Kimono Project - o quimono na cultura japonesa e as olimpíadas de 2021 no Japão

Alinhado com a identidade da campanha "The World Can Unite As One", isto é, com a ideia de que o mundo pode se unir em um só propósito para a humanidade, o diretor de arte e artista digital Nobumichi Tejima e Yoshimasa Takakura, presidente da loja de quimonos Choya Co., criaram o "Kimono Project" para as Olimpíadas de 2020 no Japão, adiadas para 2021 em função da pandemia.

A obra do "Kimono Project" é mostrar a identidade dos países integrantes do evento estampada em um ícone milenar da cultura japonesa, o quimono de seda pura.

Além de representar a milenar tradição japonesa da produção deste tecido de fibra natural tão nobre e de suas técnicas de estamparia, o quimono é uma peça de vestuário cuja história se confunde com a própria história da cultura do Japão.

Vídeo do desfile dos quimonos (Fonte: Youtube)

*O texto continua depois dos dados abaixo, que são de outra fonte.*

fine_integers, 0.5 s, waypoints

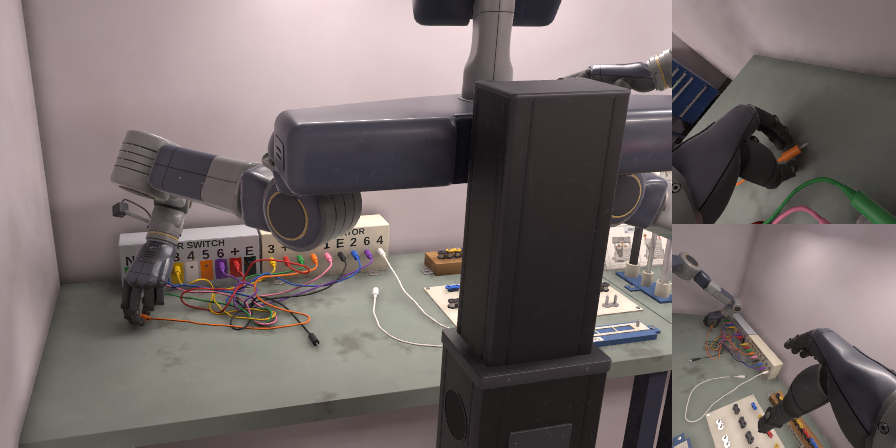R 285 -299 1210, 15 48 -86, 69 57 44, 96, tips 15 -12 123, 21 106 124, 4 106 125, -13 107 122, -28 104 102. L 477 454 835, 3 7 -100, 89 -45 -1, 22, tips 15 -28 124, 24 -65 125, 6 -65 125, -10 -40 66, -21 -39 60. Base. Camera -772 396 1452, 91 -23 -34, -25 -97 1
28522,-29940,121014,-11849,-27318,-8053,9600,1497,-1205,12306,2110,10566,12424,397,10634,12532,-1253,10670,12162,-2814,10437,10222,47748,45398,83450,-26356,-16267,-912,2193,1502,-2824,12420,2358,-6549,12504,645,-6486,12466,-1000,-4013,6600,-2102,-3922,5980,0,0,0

Realizado com recursos de um financiamento coletivo e com mão de obra voluntária, o "Kimono Project" contou com artesãos de 18 cidades japonesas para a produção de todos os 213 quimonos artesanais, feitos em 6 anos de trabalho.

A produção de cada quimono custou cerca de 1 milhão de ienes e em agosto de 2020 os realizadores declararam que os trabalhos estão concluídos.

Cada quimono foi criado por um artista ou estúdio diferente, usando técnicas tradicionais de tecelagem e tingimento.
The Garnette Report

Os quimonos foram expostos ao público de 16 a 18 de outubro de 2020, em Kyoto no Japão, e podem ser vistos também em um vídeo divulgado para o mundo todo.

O vídeo mostra todos os 213 quimonos criados. A estampa de cada país retrata ícones da sua história, cultura e natureza. São verdadeiras obras de arte por sua beleza, excelência técnica, mas principalmente por seu conteúdo tão rico e por sua mensagem para a humanidade.

Vídeo da exposição dos 213 quimonos (Fonte: Youtube)

O objetivo do projeto é homenagear os países e a ideia é ilustrar como a união entre as nações é possível, mostrando que, ainda que os idiomas sejam diferentes, a arte visual tem o poder de atravessar essas fronteiras.

Concluindo, o "Kimono Project" é uma mensagem de paz dos japoneses para o mundo. É a expressão do desejo de que os países possam superar seus conflitos e se unir por suas semelhanças, figuradas na reprodução das identidades distintas de cada povo, porém estampadas em uma peça comum a todos eles, o quimono.

Para que a gente possa entender a genialidade desse projeto, além do que ele representa, vamos falar sobre a tradição milenar do quimono na cultura japonesa.

Mas antes vamos falar dos quimonos no Japão nos dias de hoje.

O quimono no Japão nos dias de hoje

O uso dos quimonos ainda é uma tradição em eventos sociais importantes públicos ou privados, como por exemplo o casamento e a cerimônia do chá.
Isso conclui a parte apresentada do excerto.